Post-performance chat with Shelley Niro (Mohawk), filmmaker and board member, and Pura Fe’.
Board member Jack Kohler’s (Hupa) presentation, “Stroke: The Circle of Healing” (2024), by Sacramento filmmaker Jaime Tafoya, highlighted the filmmaker’s personal recovery from his stroke by blending western and traditional Native American medicines. The film included information about the Sacramento Native American Center for Health and featured Certified Medical Herbalist Sage LaPena, who was instrumental in Tafoya’s recovery. Both the concert and the film provided the necessary reflection and emotional release after viewing films with challenging subject matter.
It is impossible to see and review all of the films that were screened over four days, so I want to give a special shoutout to one film that I missed: congratulations to Andrew Troy (Apache), writer, director, and producer of “Midnight in the Orange Grove” (2025). Troy won Best Director at the 2025 LA Skins Fest and was recently mentioned in Variety magazine.

Andrew Troy (Apache), director of “Midnight in the Orange Grove,” and Brad Brown (Pamunkey).
The themes of belonging, identity, land loss, occupation, immigration, assigned racial identities, climate change, and food sovereignty will continue to be addressed at the Pocahontas Reframed Film Festivals because these issues continue to impact Indigenous communities here in Turtle Island. It is worth considering this as the United States prepares to celebrate 250 years of independence.

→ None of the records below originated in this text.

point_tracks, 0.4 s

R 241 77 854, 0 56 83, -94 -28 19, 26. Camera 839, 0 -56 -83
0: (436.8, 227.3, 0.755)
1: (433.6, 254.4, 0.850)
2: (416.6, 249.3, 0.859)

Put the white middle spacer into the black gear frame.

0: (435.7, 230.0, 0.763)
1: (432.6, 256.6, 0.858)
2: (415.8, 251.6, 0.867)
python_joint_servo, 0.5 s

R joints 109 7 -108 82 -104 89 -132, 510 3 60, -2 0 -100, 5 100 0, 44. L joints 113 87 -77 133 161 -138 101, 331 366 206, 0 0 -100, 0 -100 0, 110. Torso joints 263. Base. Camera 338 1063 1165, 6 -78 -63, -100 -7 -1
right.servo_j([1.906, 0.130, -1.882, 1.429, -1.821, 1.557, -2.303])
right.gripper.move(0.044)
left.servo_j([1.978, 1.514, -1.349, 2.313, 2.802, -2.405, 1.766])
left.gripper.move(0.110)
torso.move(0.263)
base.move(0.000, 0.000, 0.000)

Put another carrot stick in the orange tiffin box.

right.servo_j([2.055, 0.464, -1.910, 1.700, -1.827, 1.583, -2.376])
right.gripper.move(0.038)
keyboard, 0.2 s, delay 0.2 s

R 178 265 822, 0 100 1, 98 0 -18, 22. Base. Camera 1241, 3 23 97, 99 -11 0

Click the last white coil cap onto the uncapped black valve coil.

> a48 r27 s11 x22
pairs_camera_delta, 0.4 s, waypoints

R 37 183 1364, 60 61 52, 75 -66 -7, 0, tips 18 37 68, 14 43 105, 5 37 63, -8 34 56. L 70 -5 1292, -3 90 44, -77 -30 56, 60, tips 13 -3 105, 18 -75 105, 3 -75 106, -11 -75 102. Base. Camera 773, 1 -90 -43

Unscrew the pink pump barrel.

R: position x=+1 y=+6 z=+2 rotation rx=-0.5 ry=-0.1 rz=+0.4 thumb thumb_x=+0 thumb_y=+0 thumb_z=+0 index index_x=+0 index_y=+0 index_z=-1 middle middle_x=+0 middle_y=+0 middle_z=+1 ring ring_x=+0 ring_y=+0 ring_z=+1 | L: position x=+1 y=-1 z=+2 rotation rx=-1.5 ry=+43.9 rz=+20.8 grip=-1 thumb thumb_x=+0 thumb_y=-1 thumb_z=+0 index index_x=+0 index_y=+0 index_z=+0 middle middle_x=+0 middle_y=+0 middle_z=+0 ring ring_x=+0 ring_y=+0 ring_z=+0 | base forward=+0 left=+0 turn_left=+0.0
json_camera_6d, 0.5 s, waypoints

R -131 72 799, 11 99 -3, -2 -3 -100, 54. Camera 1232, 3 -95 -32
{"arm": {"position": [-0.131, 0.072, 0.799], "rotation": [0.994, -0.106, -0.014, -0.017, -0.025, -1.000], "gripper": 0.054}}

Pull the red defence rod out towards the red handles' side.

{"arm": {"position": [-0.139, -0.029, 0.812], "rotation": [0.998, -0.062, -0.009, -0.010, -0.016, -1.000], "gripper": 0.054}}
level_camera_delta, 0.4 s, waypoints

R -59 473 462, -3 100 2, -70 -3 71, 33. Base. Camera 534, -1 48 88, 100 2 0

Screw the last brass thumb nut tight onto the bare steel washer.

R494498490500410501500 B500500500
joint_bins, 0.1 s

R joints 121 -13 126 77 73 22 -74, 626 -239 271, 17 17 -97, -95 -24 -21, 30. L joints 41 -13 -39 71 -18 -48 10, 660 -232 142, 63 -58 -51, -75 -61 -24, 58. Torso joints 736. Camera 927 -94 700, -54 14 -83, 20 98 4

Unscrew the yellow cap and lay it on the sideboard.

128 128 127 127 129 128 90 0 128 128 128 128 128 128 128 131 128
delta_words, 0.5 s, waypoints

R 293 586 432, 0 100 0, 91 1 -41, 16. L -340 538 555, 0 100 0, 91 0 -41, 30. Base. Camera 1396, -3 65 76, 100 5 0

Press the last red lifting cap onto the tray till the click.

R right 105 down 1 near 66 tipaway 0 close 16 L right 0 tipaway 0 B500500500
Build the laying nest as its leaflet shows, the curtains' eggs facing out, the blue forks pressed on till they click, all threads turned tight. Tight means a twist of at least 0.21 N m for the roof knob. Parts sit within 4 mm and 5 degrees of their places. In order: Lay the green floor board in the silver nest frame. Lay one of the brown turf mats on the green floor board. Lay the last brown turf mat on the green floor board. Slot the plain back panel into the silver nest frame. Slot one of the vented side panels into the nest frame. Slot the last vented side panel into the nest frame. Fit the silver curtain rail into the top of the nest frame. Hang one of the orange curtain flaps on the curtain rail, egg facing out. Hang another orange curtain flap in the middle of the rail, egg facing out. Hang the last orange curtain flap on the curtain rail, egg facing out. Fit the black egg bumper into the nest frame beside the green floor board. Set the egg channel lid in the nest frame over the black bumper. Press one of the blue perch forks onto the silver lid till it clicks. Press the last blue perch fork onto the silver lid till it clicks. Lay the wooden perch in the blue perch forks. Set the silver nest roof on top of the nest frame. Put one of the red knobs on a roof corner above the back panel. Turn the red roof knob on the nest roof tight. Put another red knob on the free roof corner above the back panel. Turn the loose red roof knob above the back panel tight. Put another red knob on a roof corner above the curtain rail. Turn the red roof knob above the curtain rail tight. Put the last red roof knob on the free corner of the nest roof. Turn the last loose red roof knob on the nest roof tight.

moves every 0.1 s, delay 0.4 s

--Phoebe Farris (Powhatan-Pamunkey descent) is Contributing Arts Editor for the Cultural Survival Quarterly magazine. An art critic, curator, author, and photographer, she has written extensively on Indigenous visual, literary, and performing arts for over two decades. Farris is also a Professor Emerita of Art and Design at Purdue University and has curated and contributed to exhibitions highlighting Native and global Indigenous artists. Her work bridges scholarship, creative practice, and advocacy, amplifying Indigenous voices in contemporary art and media.